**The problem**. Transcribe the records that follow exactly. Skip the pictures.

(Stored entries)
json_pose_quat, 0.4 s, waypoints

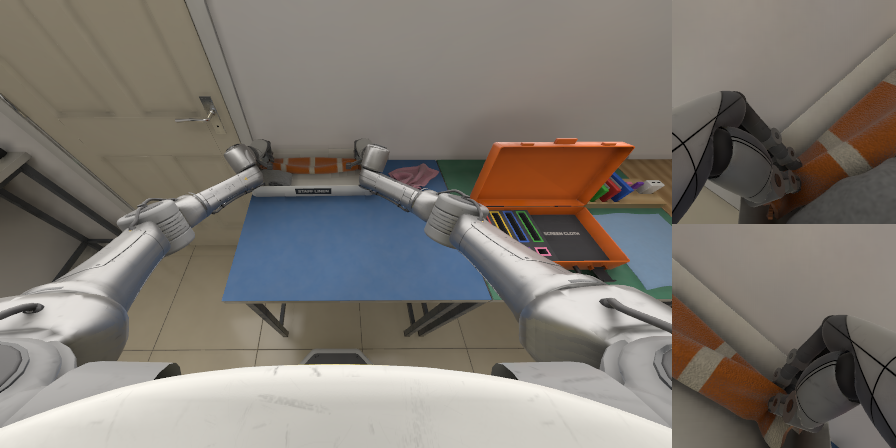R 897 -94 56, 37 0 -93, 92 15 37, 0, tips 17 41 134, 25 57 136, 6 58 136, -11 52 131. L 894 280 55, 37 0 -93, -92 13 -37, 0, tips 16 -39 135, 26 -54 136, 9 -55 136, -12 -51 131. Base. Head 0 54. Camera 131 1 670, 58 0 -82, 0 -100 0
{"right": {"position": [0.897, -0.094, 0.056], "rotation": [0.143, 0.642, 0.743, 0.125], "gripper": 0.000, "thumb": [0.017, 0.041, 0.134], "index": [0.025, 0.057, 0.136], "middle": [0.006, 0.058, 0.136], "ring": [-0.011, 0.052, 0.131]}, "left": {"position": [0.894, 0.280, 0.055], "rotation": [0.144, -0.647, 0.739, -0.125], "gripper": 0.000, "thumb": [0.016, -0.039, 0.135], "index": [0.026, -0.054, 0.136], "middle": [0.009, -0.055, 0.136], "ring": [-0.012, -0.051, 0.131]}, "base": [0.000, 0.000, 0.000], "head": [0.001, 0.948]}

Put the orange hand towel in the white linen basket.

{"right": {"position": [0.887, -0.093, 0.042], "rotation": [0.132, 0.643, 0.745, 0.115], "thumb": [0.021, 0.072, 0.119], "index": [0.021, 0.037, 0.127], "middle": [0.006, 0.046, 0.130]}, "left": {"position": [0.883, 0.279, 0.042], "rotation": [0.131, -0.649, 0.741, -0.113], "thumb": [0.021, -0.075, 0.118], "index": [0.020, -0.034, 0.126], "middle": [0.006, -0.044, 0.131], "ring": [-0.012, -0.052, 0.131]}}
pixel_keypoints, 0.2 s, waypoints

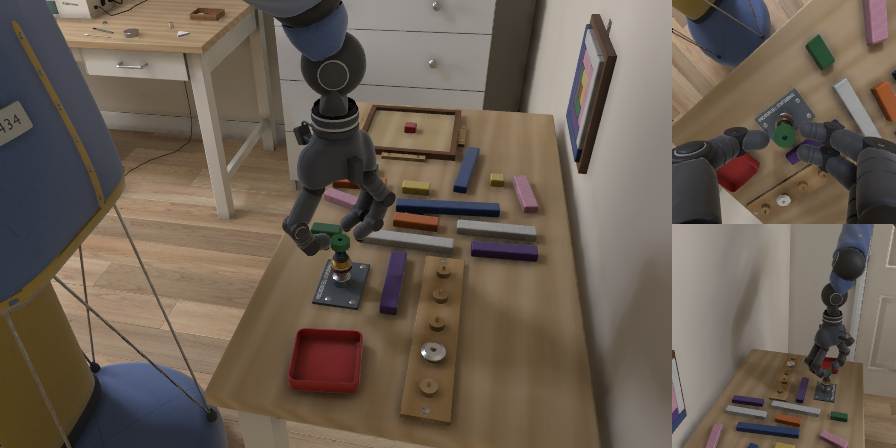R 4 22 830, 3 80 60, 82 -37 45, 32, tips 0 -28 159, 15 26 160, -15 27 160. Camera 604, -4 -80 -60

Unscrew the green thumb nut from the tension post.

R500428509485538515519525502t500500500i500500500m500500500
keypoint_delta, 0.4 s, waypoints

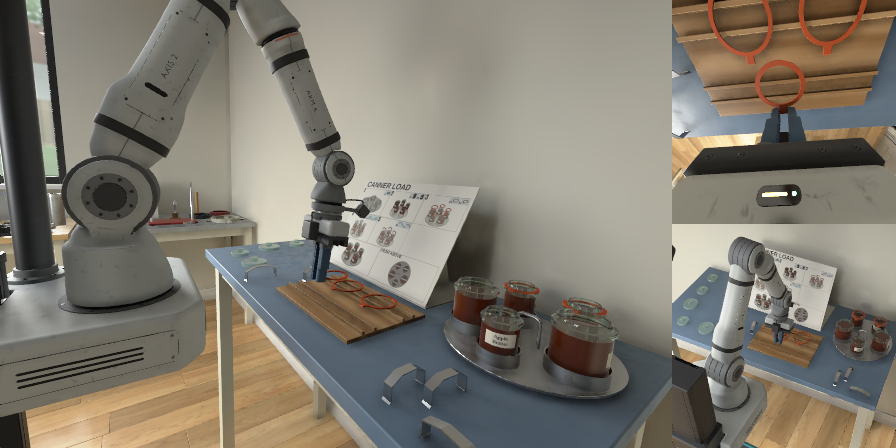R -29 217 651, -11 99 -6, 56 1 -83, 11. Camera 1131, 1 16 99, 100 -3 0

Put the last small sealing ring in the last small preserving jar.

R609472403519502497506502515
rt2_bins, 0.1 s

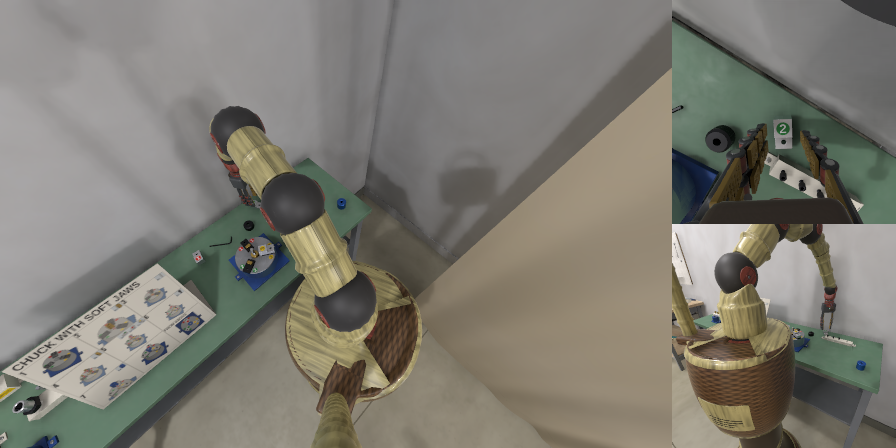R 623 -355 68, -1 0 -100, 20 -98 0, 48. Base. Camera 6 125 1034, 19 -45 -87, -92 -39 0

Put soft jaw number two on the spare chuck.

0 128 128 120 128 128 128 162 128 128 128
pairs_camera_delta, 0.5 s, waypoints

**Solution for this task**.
json_pose_quat, 0.4 s, waypoints

R 897 -94 56, 37 0 -93, 92 15 37, 0, tips 17 41 134, 25 57 136, 6 58 136, -11 52 131. L 894 280 55, 37 0 -93, -92 13 -37, 0, tips 16 -39 135, 26 -54 136, 9 -55 136, -12 -51 131. Base. Head 0 54. Camera 131 1 670, 58 0 -82, 0 -100 0
{"right": {"position": [0.897, -0.094, 0.056], "rotation": [0.143, 0.642, 0.743, 0.125], "gripper": 0.000, "thumb": [0.017, 0.041, 0.134], "index": [0.025, 0.057, 0.136], "middle": [0.006, 0.058, 0.136], "ring": [-0.011, 0.052, 0.131]}, "left": {"position": [0.894, 0.280, 0.055], "rotation": [0.144, -0.647, 0.739, -0.125], "gripper": 0.000, "thumb": [0.016, -0.039, 0.135], "index": [0.026, -0.054, 0.136], "middle": [0.009, -0.055, 0.136], "ring": [-0.012, -0.051, 0.131]}, "base": [0.000, 0.000, 0.000], "head": [0.001, 0.948]}

Put the orange hand towel in the white linen basket.

{"right": {"position": [0.887, -0.093, 0.042], "rotation": [0.132, 0.643, 0.745, 0.115], "thumb": [0.021, 0.072, 0.119], "index": [0.021, 0.037, 0.127], "middle": [0.006, 0.046, 0.130]}, "left": {"position": [0.883, 0.279, 0.042], "rotation": [0.131, -0.649, 0.741, -0.113], "thumb": [0.021, -0.075, 0.118], "index": [0.020, -0.034, 0.126], "middle": [0.006, -0.044, 0.131], "ring": [-0.012, -0.052, 0.131]}}
pixel_keypoints, 0.2 s, waypoints

R 4 22 830, 3 80 60, 82 -37 45, 32, tips 0 -28 159, 15 26 160, -15 27 160. Camera 604, -4 -80 -60

Unscrew the green thumb nut from the tension post.

R500428509485538515519525502t500500500i500500500m500500500
keypoint_delta, 0.4 s, waypoints

R -29 217 651, -11 99 -6, 56 1 -83, 11. Camera 1131, 1 16 99, 100 -3 0

Put the last small sealing ring in the last small preserving jar.

R609472403519502497506502515
rt2_bins, 0.1 s

R 623 -355 68, -1 0 -100, 20 -98 0, 48. Base. Camera 6 125 1034, 19 -45 -87, -92 -39 0

Put soft jaw number two on the spare chuck.

0 128 128 120 128 128 128 162 128 128 128
pairs_camera_delta, 0.5 s, waypoints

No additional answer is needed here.